Effects of Myasthenia Gravis and Successful Control Treatments

By Vanessa Berumen

Muscles enable us to walk, throw and stand up straight. The majority of muscle imbalances are caused by strains or any sudden exertions. One type of strain is a charley horse, which is caused by a sudden stretching. Muscle fibers tend to tear, and this causes pain and swelling. It usually takes a couple of weeks for it to heal. A completely different type of muscle imbalance is myasthenia gravis (MG), which causes fluctuating muscle weakness. This is most commonly found in muscles controlling the eye movements. Myasthenia gravis is caused by a defect in neuromuscular transmission, where chemical signals are improperly transmitted.(1)

It's typical for a patient with MG to have: droopy eyes, irregular posture after standing for a short time, nasal speech, difficulty chewing and swallowing, and weakness in the arms, hands and fingers. Reflexes are not lost, instead there is localized fatigue of the most repeatedly used muscle groups. MG targets skeletal muscles, where the nicotinic acetylcholine receptors are located. The most affected muscles include: the ocular, bulbar, and facial muscles, as well as the muscles of the limbs, neck, shoulders, hips and trunk.(2) In rare cases, there is weakness of the diaphragm and thoracic chest muscles, which can result in respiratory impairment. MG symptoms tend to be worse with repetitive activity, excessive heat, overexertion and emotional stress.(1) MG symptoms are improved with rest and cooler environmental temperatures.

Myasthenia gravis is a non-inherited autoimmune disease characterized by the presence of antibodies in the blood that destroy muscle cell receptors for acetylcholine.(3) This disease is an example of both synaptic and autoimmune disorders. In most patients, it is caused by antibodies specific for the nicotinic acetylcholine receptor (AChR), which is concentrated at the post-synaptic region of the neuromuscular junction.(3) The most common disorder for myasthenia gravis is neuromuscular transmission.

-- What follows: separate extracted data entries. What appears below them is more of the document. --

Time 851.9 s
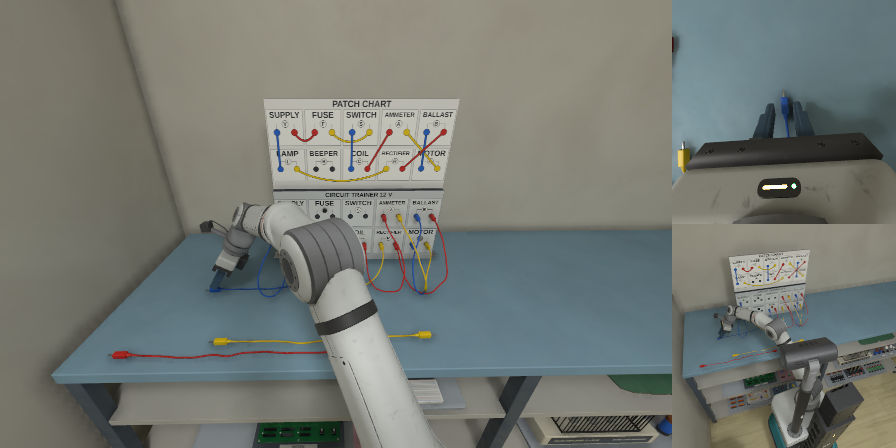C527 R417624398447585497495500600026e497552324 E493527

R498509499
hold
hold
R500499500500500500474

As this disease progresses, the number of AChRs are reduced by antibodies, causing a defect in neuromuscular transmission and muscle weakness.(3)

The immune system consists of white blood cells, one of which is a lymphocyte. One type of lymphocyte is T cells, which are made from stem cells in the bone marrow and migrate to the thymus. Another type of lymphocyte is a B cell, where it migrates to the blood stream. Both of these lymphocytes work in recognizing foreign microbes and antigens. In an autoimmune response, helper T cells identify self- cells in the body and mark them for destruction. The immune system lacks the ability to distinguish self from foreign invaders. This is what occurs in Myasthenia gravis patients, the T cells that contain "self-marks" can get out into the blood stream and initiate a response against the body.(4)

The nicotinic AChR is found on the skeletal muscle cell and is affected by the autoimmune response provoked by myasthenia gravis. The receptor is composed of five subunits: one of b, g, and d, and two a subunits. The subunits are arranged in a transmembrane channel that is lined with leucine side chains to prevent the passage of ions.(5) At the neuromuscular junction, an action potential moves along the motor neuron and carries a depolarization wave to the presynaptic neuron. The presynaptic neuron is then depolarized and it releases ACh. Here ACh binds to the alpha subunit of the receptor, where ions are collected and attracted to charged residues. The binding of ACh causes a conformational change in the channel, which opens it to allow the passage of ions. This occurs when ACh reacts with the residues to form weak bonds, and allow the ions to enter the channel. The negative charges of the ACh receptor attract cations such as, Na+ and Ca2+. The inward flow of positive charges depolarizes the plasma membrane initiating an action potential, which ultimately causes the muscle to contract.(5) Usually ACh concentration is kept low by acetylcholinesterase or the AChR is desensitized when ACh levels are high, resulting in a closed channel.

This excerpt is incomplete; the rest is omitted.